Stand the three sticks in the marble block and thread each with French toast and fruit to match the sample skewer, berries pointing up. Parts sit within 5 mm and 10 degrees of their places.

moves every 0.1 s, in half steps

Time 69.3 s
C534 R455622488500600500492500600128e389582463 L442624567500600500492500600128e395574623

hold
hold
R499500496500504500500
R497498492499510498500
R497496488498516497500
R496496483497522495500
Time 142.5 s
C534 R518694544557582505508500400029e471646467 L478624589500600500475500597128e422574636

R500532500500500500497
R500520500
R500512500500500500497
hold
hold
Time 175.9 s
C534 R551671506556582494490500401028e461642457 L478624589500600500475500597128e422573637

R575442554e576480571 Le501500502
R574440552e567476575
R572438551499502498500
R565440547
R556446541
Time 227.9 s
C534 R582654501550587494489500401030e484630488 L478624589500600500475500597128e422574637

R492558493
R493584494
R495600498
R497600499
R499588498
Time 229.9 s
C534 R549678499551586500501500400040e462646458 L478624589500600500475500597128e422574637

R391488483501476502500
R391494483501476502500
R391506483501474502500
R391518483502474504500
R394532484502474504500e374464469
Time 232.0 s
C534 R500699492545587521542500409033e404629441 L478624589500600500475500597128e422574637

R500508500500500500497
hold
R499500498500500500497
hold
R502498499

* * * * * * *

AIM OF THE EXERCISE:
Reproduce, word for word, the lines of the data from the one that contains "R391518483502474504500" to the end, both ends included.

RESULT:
R391518483502474504500
R394532484502474504500e374464469
Time 232.0 s
C534 R500699492545587521542500409033e404629441 L478624589500600500475500597128e422574637

R500508500500500500497
hold
R499500498500500500497
hold
R502498499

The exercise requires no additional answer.